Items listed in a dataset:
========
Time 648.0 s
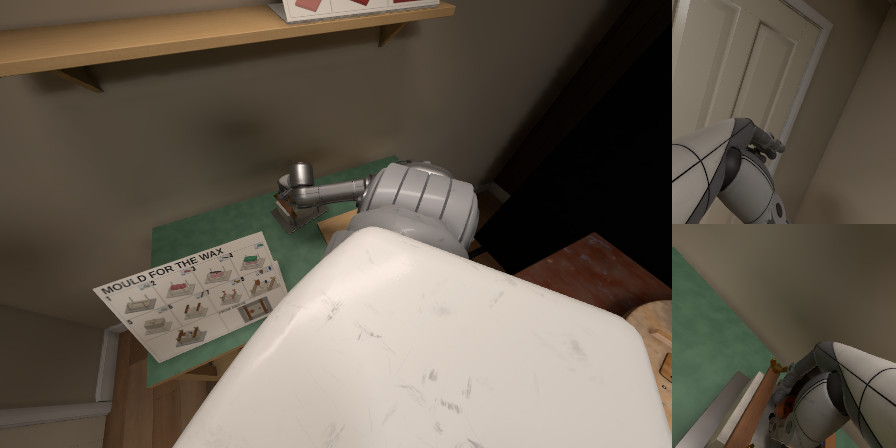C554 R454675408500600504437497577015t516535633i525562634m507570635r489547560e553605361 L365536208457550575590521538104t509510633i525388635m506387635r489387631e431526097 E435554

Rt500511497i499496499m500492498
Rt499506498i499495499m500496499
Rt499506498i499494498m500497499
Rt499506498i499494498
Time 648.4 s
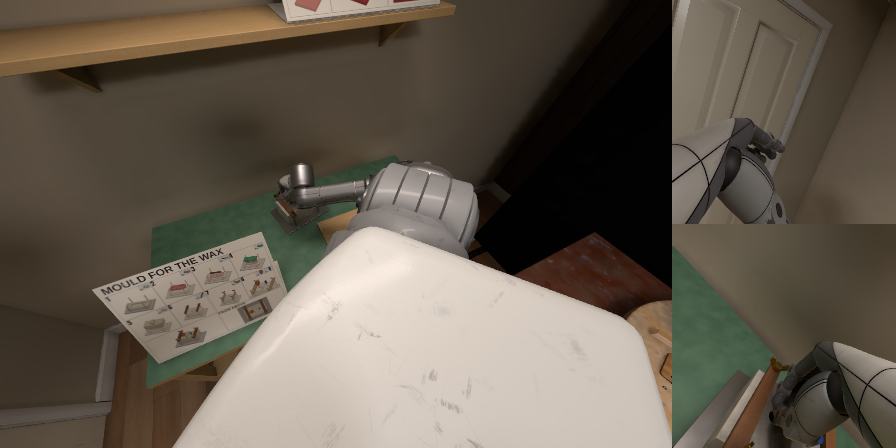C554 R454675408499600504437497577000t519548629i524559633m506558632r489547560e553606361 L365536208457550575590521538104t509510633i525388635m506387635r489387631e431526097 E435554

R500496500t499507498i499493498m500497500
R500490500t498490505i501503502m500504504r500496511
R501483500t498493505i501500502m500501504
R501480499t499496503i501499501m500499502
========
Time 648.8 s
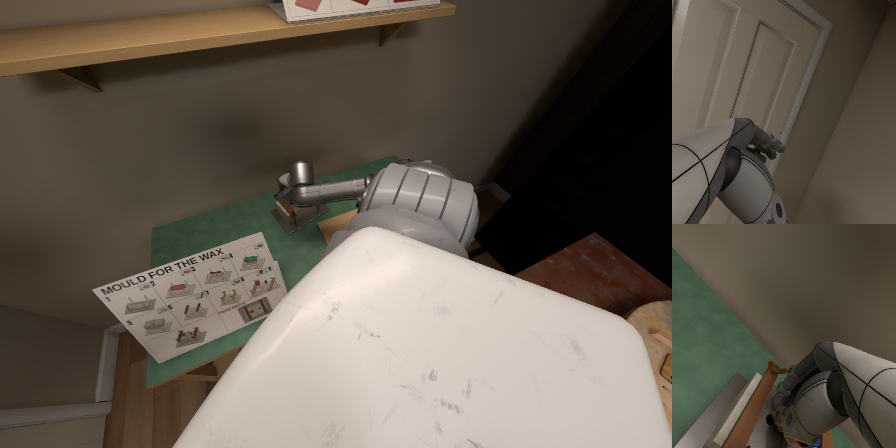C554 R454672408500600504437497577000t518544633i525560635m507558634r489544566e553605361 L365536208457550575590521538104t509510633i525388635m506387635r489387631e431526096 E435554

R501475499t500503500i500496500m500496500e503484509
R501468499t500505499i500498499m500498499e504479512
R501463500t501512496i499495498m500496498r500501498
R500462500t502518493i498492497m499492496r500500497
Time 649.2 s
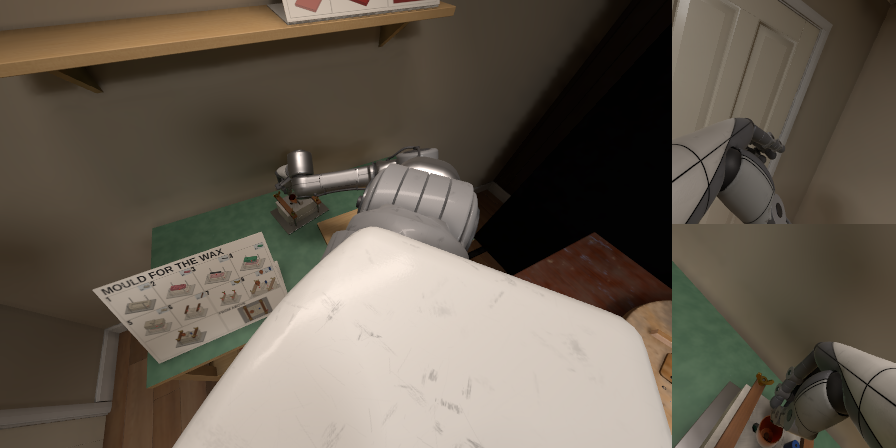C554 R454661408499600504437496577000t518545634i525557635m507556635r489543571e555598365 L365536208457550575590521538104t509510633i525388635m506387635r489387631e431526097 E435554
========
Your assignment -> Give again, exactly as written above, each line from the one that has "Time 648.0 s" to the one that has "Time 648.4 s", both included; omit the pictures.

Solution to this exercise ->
Time 648.0 s
C554 R454675408500600504437497577015t516535633i525562634m507570635r489547560e553605361 L365536208457550575590521538104t509510633i525388635m506387635r489387631e431526097 E435554

Rt500511497i499496499m500492498
Rt499506498i499495499m500496499
Rt499506498i499494498m500497499
Rt499506498i499494498
Time 648.4 s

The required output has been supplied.